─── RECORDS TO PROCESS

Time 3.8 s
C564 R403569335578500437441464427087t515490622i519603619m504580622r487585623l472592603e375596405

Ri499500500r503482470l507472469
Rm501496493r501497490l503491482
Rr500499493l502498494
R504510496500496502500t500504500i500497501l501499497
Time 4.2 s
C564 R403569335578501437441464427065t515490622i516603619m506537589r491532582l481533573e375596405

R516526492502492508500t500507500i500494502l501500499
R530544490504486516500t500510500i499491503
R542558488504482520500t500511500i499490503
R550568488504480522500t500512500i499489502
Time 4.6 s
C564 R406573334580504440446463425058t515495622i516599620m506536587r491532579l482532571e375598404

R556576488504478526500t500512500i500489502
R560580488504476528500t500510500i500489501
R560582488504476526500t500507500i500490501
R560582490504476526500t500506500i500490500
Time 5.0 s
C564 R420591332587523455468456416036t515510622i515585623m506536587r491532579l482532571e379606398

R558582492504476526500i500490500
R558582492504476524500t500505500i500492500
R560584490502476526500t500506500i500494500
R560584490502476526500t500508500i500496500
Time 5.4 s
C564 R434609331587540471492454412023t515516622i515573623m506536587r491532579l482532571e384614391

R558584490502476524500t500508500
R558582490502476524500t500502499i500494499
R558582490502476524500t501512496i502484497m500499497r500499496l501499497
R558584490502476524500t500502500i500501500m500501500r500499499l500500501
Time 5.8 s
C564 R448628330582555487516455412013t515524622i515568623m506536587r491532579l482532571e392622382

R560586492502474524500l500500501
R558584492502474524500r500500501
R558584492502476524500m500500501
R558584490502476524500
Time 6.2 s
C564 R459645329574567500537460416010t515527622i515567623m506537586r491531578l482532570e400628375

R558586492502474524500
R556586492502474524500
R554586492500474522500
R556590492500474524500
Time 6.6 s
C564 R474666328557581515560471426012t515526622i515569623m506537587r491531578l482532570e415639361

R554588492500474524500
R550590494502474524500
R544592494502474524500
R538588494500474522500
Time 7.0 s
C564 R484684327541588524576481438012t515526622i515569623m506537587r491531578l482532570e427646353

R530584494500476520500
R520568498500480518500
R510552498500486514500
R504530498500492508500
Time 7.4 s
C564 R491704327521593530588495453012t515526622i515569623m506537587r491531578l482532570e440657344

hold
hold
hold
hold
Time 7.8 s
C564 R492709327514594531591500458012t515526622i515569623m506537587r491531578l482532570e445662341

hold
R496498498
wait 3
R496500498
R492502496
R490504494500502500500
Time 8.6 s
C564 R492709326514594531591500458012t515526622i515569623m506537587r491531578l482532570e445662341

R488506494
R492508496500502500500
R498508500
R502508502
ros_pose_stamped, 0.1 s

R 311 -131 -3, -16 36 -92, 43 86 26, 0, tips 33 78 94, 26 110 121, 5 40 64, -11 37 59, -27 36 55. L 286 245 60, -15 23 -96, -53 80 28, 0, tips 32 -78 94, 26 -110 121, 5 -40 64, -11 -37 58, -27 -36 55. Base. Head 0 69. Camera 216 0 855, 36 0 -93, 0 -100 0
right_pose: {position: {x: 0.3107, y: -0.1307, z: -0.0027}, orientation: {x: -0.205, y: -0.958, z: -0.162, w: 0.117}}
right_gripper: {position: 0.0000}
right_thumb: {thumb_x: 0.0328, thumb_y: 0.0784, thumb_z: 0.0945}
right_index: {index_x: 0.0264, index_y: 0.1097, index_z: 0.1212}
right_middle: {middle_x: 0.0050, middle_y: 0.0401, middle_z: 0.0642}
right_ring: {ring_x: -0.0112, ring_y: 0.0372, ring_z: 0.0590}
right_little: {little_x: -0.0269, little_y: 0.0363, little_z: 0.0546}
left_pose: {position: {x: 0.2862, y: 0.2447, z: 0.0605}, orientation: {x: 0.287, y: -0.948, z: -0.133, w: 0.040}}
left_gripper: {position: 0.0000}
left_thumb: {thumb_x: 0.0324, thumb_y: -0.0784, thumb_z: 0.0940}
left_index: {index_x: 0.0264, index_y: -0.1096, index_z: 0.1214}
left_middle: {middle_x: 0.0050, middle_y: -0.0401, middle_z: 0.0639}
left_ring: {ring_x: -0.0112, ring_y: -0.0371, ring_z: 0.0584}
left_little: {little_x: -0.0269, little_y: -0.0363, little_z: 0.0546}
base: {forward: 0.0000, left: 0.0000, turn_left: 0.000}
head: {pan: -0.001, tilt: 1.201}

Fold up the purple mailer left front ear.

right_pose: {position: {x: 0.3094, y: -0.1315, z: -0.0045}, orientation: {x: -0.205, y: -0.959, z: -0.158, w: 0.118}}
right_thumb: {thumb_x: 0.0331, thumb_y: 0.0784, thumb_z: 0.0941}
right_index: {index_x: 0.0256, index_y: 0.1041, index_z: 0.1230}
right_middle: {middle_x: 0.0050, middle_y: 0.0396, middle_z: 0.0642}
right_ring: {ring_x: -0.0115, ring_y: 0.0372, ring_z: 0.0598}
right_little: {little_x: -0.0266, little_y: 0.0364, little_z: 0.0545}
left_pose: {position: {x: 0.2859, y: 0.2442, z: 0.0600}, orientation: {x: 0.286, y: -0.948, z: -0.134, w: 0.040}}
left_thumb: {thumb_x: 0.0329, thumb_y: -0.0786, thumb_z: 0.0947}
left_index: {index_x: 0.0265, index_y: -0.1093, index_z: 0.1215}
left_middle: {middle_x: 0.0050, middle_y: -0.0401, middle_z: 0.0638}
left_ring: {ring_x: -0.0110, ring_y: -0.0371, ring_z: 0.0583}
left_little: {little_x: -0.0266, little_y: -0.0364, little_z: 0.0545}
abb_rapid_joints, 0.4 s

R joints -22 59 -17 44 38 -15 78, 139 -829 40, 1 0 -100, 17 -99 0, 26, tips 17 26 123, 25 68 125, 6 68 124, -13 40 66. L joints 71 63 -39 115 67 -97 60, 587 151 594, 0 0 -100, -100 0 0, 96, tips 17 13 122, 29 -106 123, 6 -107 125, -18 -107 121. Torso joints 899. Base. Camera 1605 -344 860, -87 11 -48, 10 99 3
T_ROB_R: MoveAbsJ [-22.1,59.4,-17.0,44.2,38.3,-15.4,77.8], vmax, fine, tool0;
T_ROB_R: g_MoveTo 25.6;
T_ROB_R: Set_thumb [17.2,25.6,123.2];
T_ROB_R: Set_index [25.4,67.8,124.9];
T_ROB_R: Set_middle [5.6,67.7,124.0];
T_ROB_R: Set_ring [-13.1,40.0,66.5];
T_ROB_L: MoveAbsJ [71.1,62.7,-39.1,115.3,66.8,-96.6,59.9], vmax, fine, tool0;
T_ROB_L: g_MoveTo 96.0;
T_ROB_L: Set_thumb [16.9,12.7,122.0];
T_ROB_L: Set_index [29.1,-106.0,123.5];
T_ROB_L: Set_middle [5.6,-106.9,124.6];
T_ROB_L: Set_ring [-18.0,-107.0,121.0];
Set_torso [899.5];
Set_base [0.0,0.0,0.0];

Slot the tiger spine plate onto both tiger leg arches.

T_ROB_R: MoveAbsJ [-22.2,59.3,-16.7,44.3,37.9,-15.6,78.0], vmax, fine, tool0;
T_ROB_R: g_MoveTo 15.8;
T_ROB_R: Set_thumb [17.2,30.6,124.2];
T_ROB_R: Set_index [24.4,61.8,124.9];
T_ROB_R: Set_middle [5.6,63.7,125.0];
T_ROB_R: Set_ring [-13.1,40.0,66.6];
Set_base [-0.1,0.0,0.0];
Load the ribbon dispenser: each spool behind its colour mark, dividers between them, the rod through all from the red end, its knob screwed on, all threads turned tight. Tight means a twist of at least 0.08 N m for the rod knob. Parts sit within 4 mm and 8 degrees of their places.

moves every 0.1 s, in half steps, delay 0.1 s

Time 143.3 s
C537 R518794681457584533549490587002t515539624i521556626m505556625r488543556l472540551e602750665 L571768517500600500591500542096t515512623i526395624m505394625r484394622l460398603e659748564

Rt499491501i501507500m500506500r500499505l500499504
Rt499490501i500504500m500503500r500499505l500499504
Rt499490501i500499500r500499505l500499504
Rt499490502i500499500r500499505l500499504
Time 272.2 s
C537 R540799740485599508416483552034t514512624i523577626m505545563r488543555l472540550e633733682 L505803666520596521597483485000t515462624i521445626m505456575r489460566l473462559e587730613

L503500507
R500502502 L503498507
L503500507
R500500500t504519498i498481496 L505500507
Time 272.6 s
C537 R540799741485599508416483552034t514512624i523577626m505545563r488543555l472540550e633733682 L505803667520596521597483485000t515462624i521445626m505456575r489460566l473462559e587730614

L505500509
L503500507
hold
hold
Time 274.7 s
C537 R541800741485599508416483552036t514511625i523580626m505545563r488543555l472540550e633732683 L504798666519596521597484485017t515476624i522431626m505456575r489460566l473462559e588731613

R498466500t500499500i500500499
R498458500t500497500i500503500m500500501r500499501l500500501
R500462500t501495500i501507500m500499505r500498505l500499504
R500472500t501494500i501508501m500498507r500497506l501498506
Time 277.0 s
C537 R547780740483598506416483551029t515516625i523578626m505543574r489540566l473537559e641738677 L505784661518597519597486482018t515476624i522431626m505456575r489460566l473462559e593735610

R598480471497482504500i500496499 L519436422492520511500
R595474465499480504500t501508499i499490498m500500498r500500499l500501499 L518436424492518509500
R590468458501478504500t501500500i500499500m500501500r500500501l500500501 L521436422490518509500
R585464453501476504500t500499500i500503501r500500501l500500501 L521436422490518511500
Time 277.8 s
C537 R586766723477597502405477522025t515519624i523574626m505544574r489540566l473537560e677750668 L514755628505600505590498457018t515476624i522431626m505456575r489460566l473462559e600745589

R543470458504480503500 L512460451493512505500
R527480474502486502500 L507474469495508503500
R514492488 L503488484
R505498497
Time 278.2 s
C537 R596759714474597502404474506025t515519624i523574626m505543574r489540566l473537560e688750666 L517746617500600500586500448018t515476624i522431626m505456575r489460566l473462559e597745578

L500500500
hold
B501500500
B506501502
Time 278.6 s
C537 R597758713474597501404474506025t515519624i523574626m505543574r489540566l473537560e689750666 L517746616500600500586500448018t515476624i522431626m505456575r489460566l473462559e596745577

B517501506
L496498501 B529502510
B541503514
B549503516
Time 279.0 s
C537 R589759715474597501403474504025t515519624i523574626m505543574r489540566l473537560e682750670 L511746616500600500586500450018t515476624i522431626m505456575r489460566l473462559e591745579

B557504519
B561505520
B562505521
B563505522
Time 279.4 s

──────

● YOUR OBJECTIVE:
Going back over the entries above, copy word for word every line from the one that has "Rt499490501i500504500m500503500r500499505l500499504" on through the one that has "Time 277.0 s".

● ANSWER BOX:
Rt499490501i500504500m500503500r500499505l500499504
Rt499490501i500499500r500499505l500499504
Rt499490502i500499500r500499505l500499504
Time 272.2 s
C537 R540799740485599508416483552034t514512624i523577626m505545563r488543555l472540550e633733682 L505803666520596521597483485000t515462624i521445626m505456575r489460566l473462559e587730613

L503500507
R500502502 L503498507
L503500507
R500500500t504519498i498481496 L505500507
Time 272.6 s
C537 R540799741485599508416483552034t514512624i523577626m505545563r488543555l472540550e633733682 L505803667520596521597483485000t515462624i521445626m505456575r489460566l473462559e587730614

L505500509
L503500507
hold
hold
Time 274.7 s
C537 R541800741485599508416483552036t514511625i523580626m505545563r488543555l472540550e633732683 L504798666519596521597484485017t515476624i522431626m505456575r489460566l473462559e588731613

R498466500t500499500i500500499
R498458500t500497500i500503500m500500501r500499501l500500501
R500462500t501495500i501507500m500499505r500498505l500499504
R500472500t501494500i501508501m500498507r500497506l501498506
Time 277.0 s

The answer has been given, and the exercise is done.